The turnover or physical movement of metal brought into or taken out from the COMEX-approved silver warehouses accelerated this week to nearly 4.8 million oz. Total inventories broke a four week pattern of increases and declined by a hefty 3.5 million oz to 180.2 million oz, negating the prior month's increase. My focus still remains on the unusual and unprecedented turnover of silver going in and out of the COMEX warehouses and not on the levels of total silver inventories which have stayed flat for more than a year.

 

Another notable feature I've monitored regarding the COMEX silver warehouses is that JPMorgan has emerged as the largest individual warehouse starting from scratch four years ago. And beginning with the March futures deliveries this year, JPMorgan has shipped 12 million oz into its own warehouse which represents the total amount the bank took (in its own name) of March and May deliveries. Having taken another more than 5.3 million oz in the ongoing July delivery period, it looks like JPM may move that amount into its own COMEX warehouse if the recent pattern persists.

 

The new short report for stocks was somewhat subdued considering the big changes in the last few reports. For positions held as of June 30, the short position in the big silver ETF, SLV, increased by 1.7 million shares to 13.5 million shares (ounces). Despite the increase, the percentage of shorted shares to total shares outstanding, now at just under 4%, is low by historical standards (which is good). The short position in the big gold ETF, GLD, tumbled by 4 million shares, to 9.4 million shares (0.9 million oz), bringing the percentage of shorted shares to total shares outstanding also to just under 4%. All's quiet on the hard metal ETF shorting front and let's hope it stays that way.

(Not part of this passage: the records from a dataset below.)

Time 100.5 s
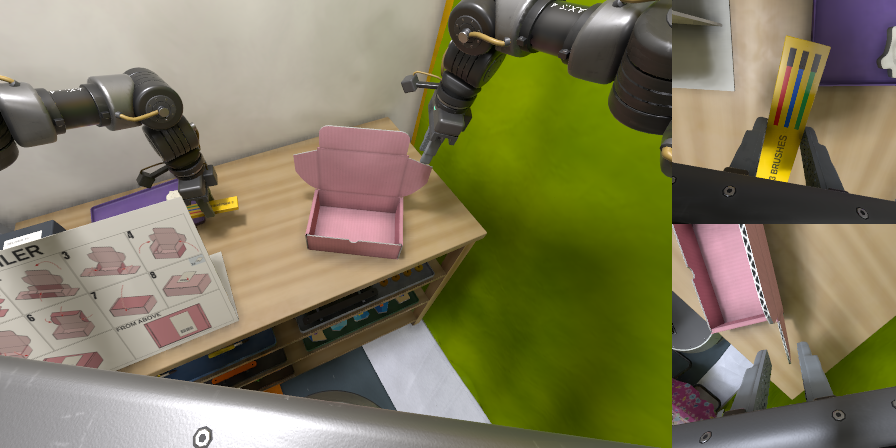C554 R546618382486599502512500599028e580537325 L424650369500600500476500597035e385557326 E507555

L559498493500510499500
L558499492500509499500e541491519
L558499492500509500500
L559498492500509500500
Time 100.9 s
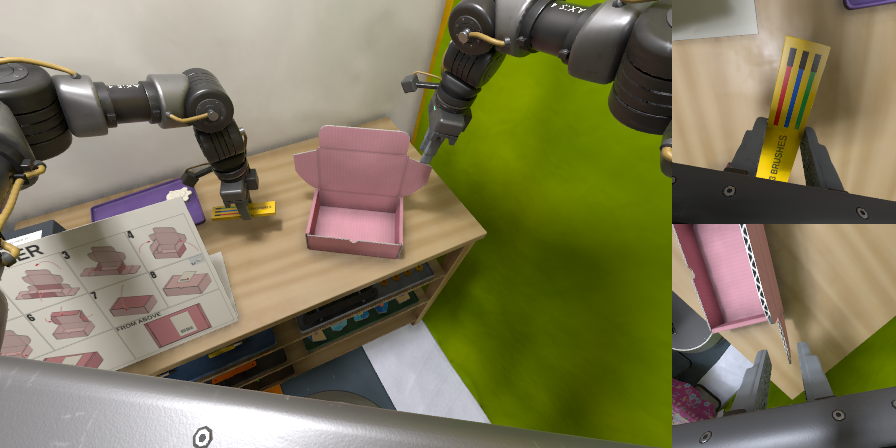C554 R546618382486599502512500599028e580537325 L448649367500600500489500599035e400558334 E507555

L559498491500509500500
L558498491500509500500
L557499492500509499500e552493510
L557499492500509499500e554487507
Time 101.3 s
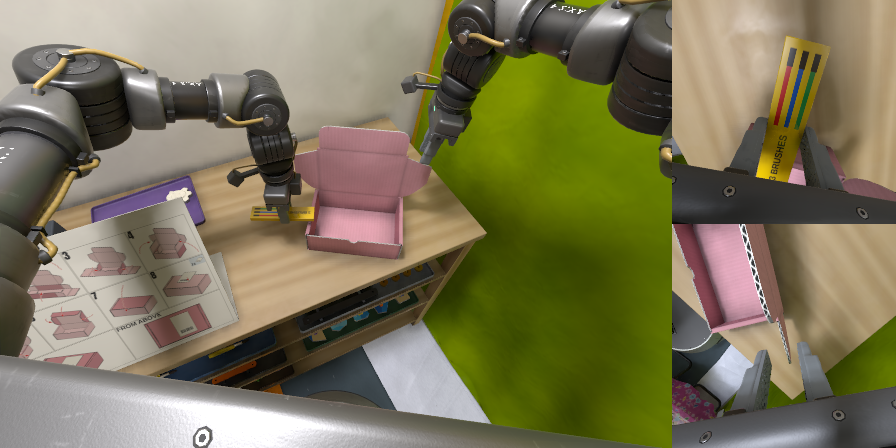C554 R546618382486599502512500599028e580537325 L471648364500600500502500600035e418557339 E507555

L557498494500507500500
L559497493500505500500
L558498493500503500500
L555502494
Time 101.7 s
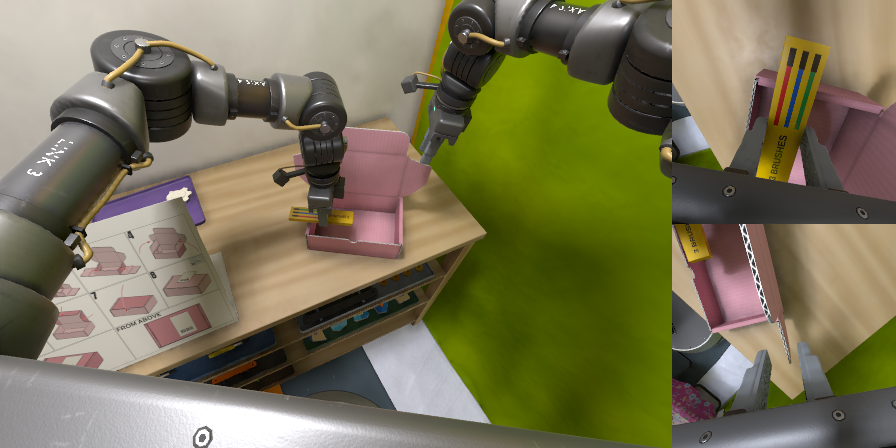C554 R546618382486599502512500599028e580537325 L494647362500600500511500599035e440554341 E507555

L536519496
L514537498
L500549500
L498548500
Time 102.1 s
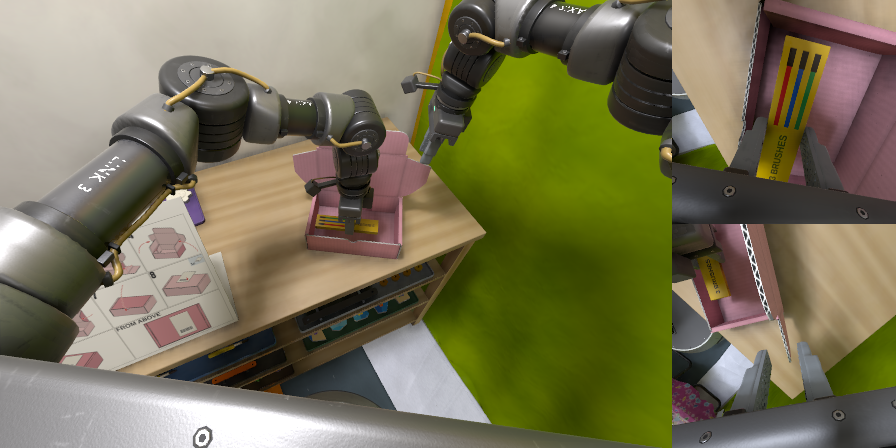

http://shortsqueeze.com/?symbol=SLV&submit=Short+Quote%99

 

The US Mint reported another 100,000 Silver Eagles being sold after the announcement earlier in the week that it had exhausted its supply of the coins, but nothing after that. Sales of God Eagles, still available for sale, have surged; and I can't help but feel some buyers have been attracted to Gold Eagles because Silver Eagles have sold out temporarily.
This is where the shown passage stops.